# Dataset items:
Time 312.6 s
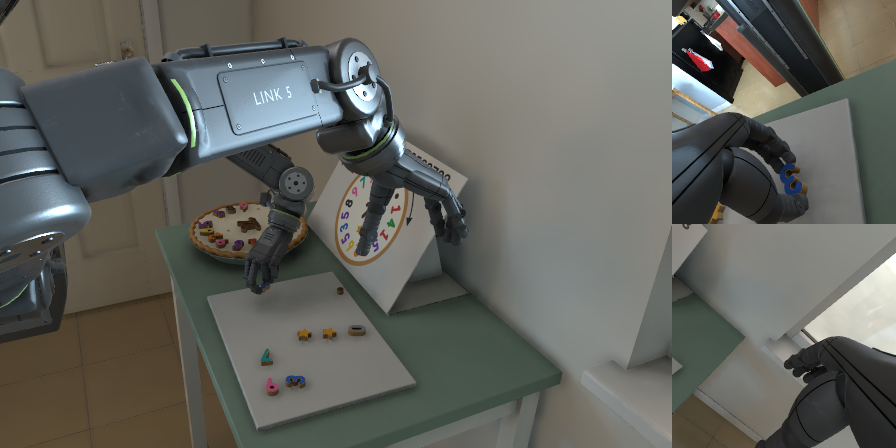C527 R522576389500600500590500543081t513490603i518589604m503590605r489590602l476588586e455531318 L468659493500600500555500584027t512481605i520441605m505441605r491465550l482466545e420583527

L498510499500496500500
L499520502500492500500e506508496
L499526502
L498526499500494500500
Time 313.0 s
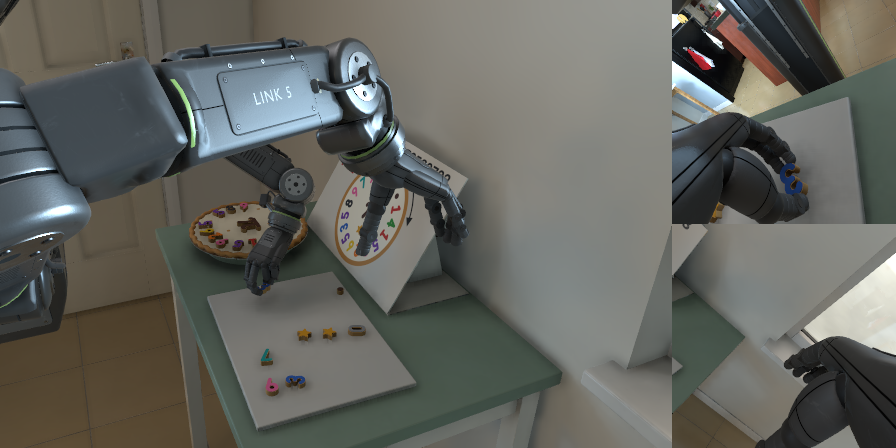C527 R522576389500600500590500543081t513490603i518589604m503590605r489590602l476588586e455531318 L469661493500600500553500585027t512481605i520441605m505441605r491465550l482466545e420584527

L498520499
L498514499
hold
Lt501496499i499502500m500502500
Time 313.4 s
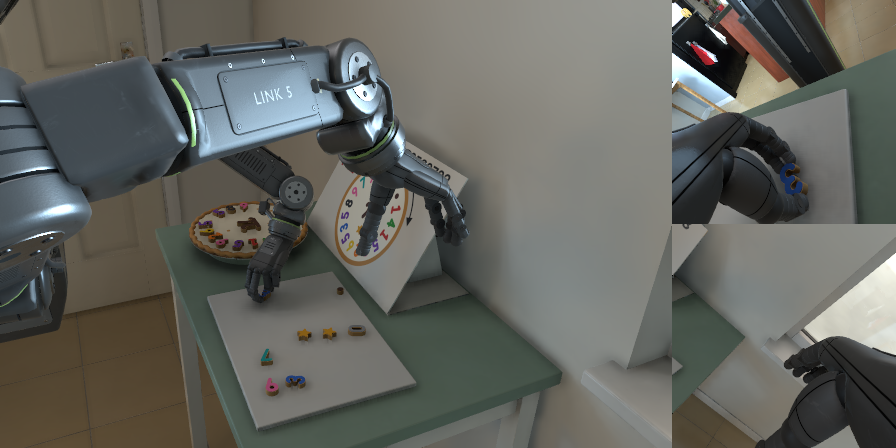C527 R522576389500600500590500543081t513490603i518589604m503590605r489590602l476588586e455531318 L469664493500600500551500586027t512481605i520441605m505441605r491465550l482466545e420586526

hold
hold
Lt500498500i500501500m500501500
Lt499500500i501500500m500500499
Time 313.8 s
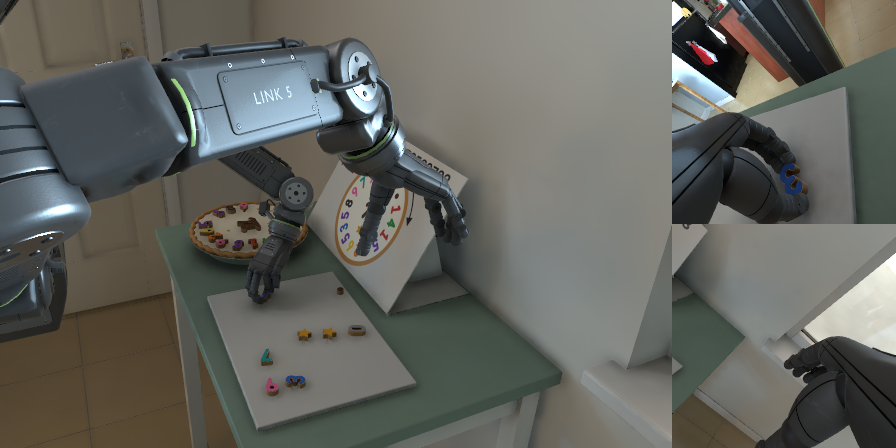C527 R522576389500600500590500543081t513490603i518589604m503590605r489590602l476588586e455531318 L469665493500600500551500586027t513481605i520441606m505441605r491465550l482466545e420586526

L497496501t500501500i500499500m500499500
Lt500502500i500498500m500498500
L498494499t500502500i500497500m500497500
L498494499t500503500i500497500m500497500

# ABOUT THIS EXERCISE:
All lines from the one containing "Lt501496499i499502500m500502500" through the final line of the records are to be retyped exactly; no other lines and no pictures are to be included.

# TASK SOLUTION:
Lt501496499i499502500m500502500
Time 313.4 s
C527 R522576389500600500590500543081t513490603i518589604m503590605r489590602l476588586e455531318 L469664493500600500551500586027t512481605i520441605m505441605r491465550l482466545e420586526

hold
hold
Lt500498500i500501500m500501500
Lt499500500i501500500m500500499
Time 313.8 s
C527 R522576389500600500590500543081t513490603i518589604m503590605r489590602l476588586e455531318 L469665493500600500551500586027t513481605i520441606m505441605r491465550l482466545e420586526

L497496501t500501500i500499500m500499500
Lt500502500i500498500m500498500
L498494499t500502500i500497500m500497500
L498494499t500503500i500497500m500497500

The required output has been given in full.